The only problem I have with it is that I have to
use Debian Testing versions because the
Debian Stable version sucks in a few different ways.

Thats not true. The Debian stable packages work just fine on x86, alpha, and powerpc at least. http://www.acm.uiuc.edu/~cclausen/props.jpg to whomever made the packages.

Also the afs volume size limit is 8 gigs,
which took me a while to figure out. It'll let you
copy more then 8 gigs to a volume, people have had
upwards of a 150 gigs and such.. but begins to crap
out in unusual manners and stuff like volume
management and that sort of thing gets funky.

Uhh, there is no 8GB volume size limit. Larger volumes do cause occational problems actually moving them around though, but that is dependant upon hardware.

OpenAFS has some funky not-quite-Posix-compatable
file system ACLs. They are more flexible then posix
for stuff, but you get situations. For instance normal
Unix file system commands work with ownershipe
read-write-execute permissons, but group and world
permissions are ignored.

That is somewhat true.
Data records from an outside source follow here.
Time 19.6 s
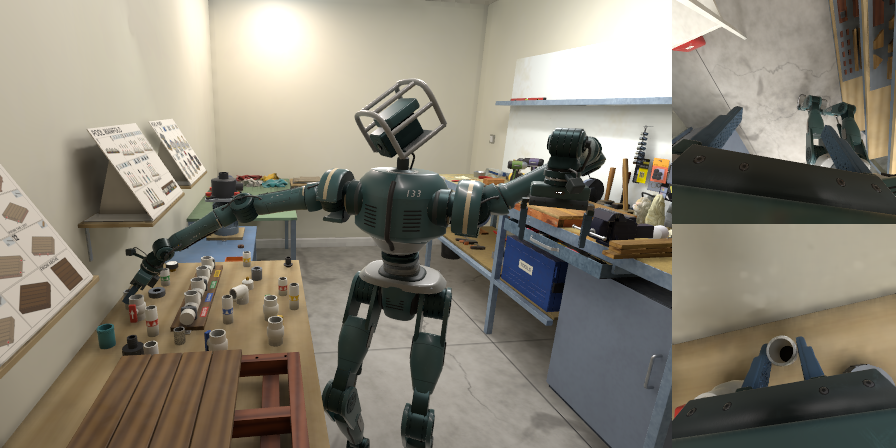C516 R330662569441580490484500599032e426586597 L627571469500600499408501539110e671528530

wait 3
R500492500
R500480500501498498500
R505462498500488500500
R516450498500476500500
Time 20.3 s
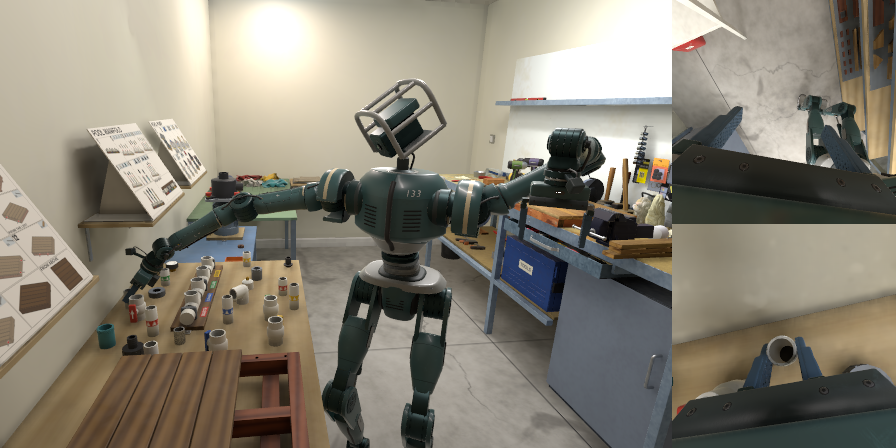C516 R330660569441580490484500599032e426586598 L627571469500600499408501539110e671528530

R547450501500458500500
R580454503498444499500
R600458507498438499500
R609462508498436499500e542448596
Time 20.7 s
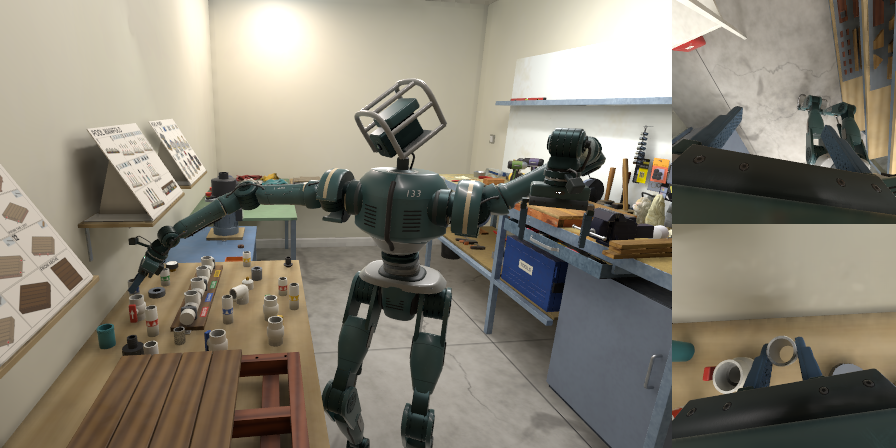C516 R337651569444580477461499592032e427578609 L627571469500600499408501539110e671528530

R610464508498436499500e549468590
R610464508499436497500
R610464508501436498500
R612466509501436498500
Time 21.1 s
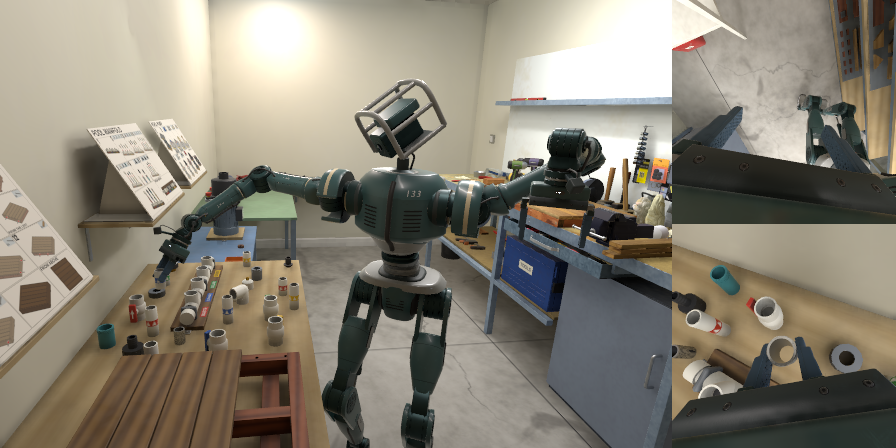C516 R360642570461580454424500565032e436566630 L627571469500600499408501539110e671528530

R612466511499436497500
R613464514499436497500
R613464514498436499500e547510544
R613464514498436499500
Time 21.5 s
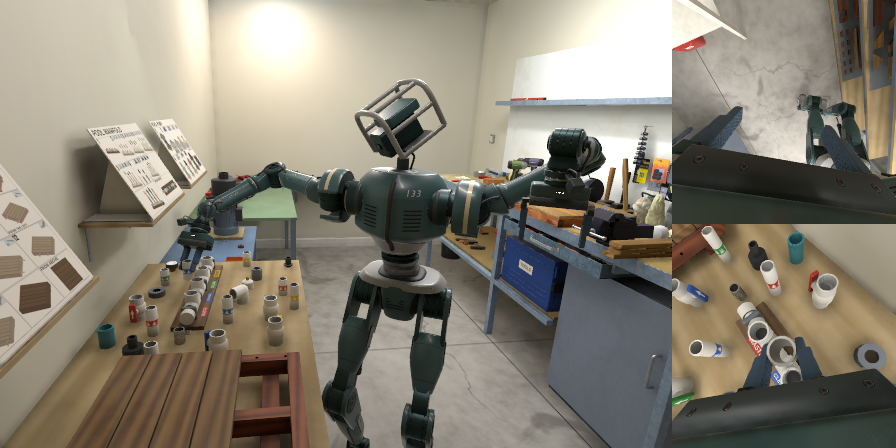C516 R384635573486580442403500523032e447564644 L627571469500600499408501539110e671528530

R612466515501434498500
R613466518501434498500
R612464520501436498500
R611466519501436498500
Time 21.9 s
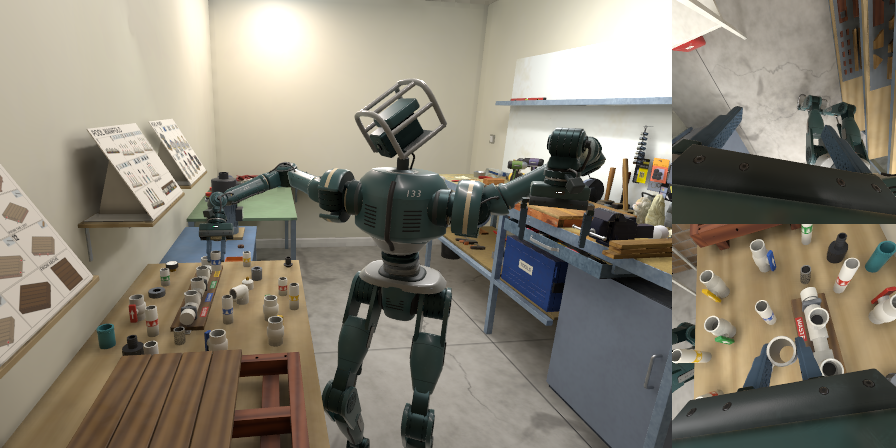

There is also the fact that ACLs are per-directory, not per file.

OpenAFS doesn't support some special files like
named pipes and such, which break odd programs
like totem or whatnot that want to build pipes
and sockets in your home directory

Also true. Although having special files in one's home directory a rare thing, I did have some issues with screen on AIX. Had to compile it with some other options to get it to put things in non-AFS.

Also when using Gnome with OpenAFS you have the FAM
deamon, which will take a crap and cause 100% cpu usage
in a seemlingly random fasion and cause nautilus to puke

This is most certainly true. In Debian testing / unstable, the gnome packages are dependant upon FAMd being installed. You can't remove it without removing gnome as well. As a workaround, I simply do update-rc.d -f fam remove to prevent fam from being started at boot. Nothing terrible has happened yet. (I don't use gnome myself, so I don't know what this does in the long term...)

However Window's AFS support realy sucks

This is most certainly false. The Windows clients tend to recover quicker and better from changed network settings, respond quicker to file server outages, and IMHO are much easier to deal with b/c they aren't hard to stop and restart to make config changes. The Windows clients do seem to have slower max transfer speeds, but I think that is more b/c of Windows than b/c of AFS.

(and I think that OS X's support is still subpar also.)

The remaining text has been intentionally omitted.